Wiara jest żywa wśród czytelników. To dobrze, że w odróżnieniu od większości rodaków katolicyzm nie jest wyłącznie obrzędowy. Widać wyraźnie, że moi czytelnicy są bardziej inteligentni i poszukujący prawdy niż reszta społeczeństwa. Niestety, zauważam wiele mitów narosłych wokół podstawowych prawd wiary. Moim obowiązkiem jest odkłamanie rzeczywistości, dokładnie tak jak robię to w przypadku rządowej propagandy dotyczącej ekonomii. Na szczęście posiadam między innymi dyplom magistra filozofii, więc mam pewną porcję wiedzy związaną z doktryną chrześcijaństwa. W końcu przez 1000 lat filozofia była służebnicą teologii (Philosophia ancilla theologiae).

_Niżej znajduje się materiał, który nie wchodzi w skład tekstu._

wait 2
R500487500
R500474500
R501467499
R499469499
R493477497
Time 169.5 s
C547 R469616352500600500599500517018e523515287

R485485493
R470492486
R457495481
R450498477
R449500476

Jest też niestety pewna część czytelników mniej skorych do odkrycia prawdy. Są ludzie, którzy wolą żyć kłamstwami wpojonymi przez doktrynerów na zajęciach z religii. Są też ludzie, którzy tworzą swoje własne metasystemy teologiczne (jestem chrześcijaninem, ale nie zgadzam się z tym, tamtym i jeszcze owym). Można zestawić paralelę z tym, co mówią egzorcyści – że zło trzyma się kurczowo człowieka przy próbie jego wyganiania. Podobnie kłamstwa i herezje trzymają się ludzi upiornie mocno i ludzie ci złorzeczą przy próbie ich oświecenia. Widać to wyraźnie w komentarzach – poziom agresji jest wyższy niż w przypadku kiboli.

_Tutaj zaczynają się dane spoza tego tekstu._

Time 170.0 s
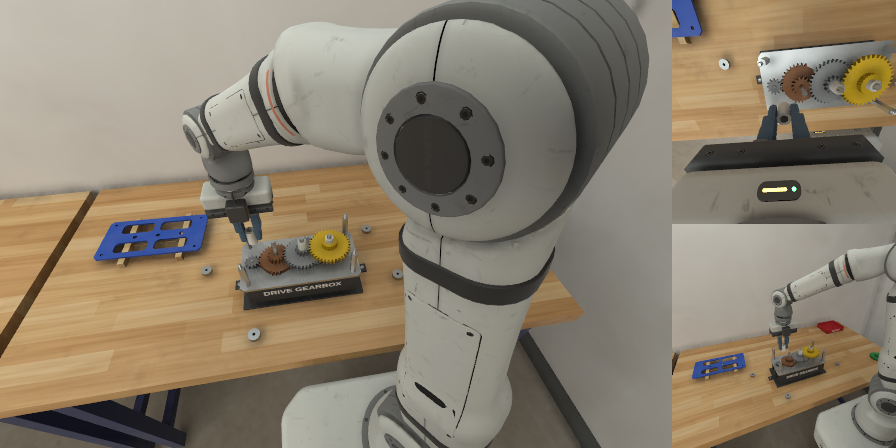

Na pewien czas zawieszę wpisy dotyczące ekonomii. Wszystko co miałem powiedzieć o ekonomii już powiedziałem, wystarczy sięgnąć do archiwum. Do momentu aż nie stanie się coś w stylu bankructwa kolejnego kraju mam zamiar poświęcić się rozważaniom teologicznym.

Share This Post

37 replies on “Co jest istotne w życiu”

“Wszystko co miałem powiedzieć o ekonomii już powiedziałem” – ja też, ale jako że żaden ze mnie teolog, to niestety musiałem zamknąć blogasska, heh.

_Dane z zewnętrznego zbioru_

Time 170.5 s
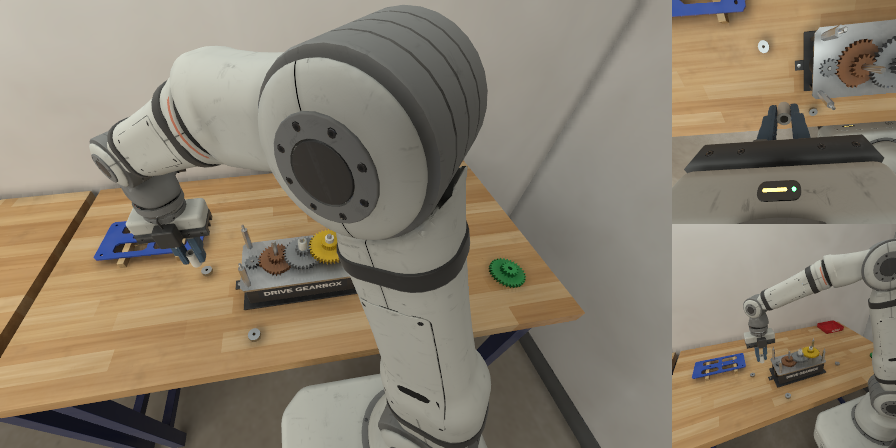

Walka z wiatrakami. Ludzie w Polsce są ubezwłasnowolnieni przez kilka dekad komuny i ni w ząb nie zaczną samodzielnie myśleć. Prędzej umrą niż będa mieli odwagę żyć. Slomski w małym miasteczku dawno byłby ukamionowany, a jego dom spalony 🙂

O jakiej wierze mowisz? Przeciez Twoj wpis wyrazal jedynie antyklerykalne fobie, o wierze nie bylo ani slowa…

Panie Słomski trochę powagi, to jest jakaś prowokacja czy co? To że większość interesuje wiara, to znaczy tyle że pan robi to samo. Przywołuje pan tematy kontrowersyjne dla tej grupy, po co? Ma pan albo kompleksy na tym punkcie ale pochłonęła pana propaganda. A to że w Polsce jest taki mocny katolicyzm jestem za, nie chce tego co dzieje się ze Szwecją, albo i Francją!

Złoto nie pomoże zbawieniu, oby tylko nie zaszkodziło…

I tu sie mylisz:

28 Dlatego odbierzcie mu ten talent, a dajcie temu, który ma dziesięć talentów.
29 Każdemu bowiem, kto ma, będzie dodane, tak że nadmiar mieć będzie. Temu zaś, kto nie ma, zabiorą nawet to, co ma.
30 A sługę nieużytecznego wyrzućcie na zewnątrz – w ciemności! Tam będzie płacz i zgrzytanie zębów”.

Calosc: Mt 25,14-30

A ja wolę jednak czytać o ekonomii. Wystarczająco dużo w mediach jest tematów zastępczych, które odwracają uwagę od prawdziwych problemów. Wolę poznać przewidywania na temat bliższej i dalszej przyszłości. Np. wiemy już jak mniej więcej jaka będzie przyszłość giełd, metali, nieruchomości ale pozostaje pytanie KIEDY? Każdy “educated guess” na ten temat się przyda.

To bardzo ciekawy i potrzebny temat Doxa 🙂
Zasadniczo wiara w boga ma byc nadrzedna wartoscia dla czlowieka i ma uczyc o milosci. Jednak opiera sie na zasadzie cos za cos ,a glownie na STRASZENIU. Dlatego to mi sie nie podoba. Ekonomia, na ktorej niewiele sie znam (na szczescie) to tez wymysly i fanaberie grupy ludzi,a przewidywanie przyszlosci za pomoca jej wskaznikow to czekanie na sad ostateczny. Tylko po co to wszystko skoro takie zafalszowywanie rzeczywistosci, tworzenie sztywnych schematow rzadzi zyciem i robi ludziom wode z mozgu od tsiacleci.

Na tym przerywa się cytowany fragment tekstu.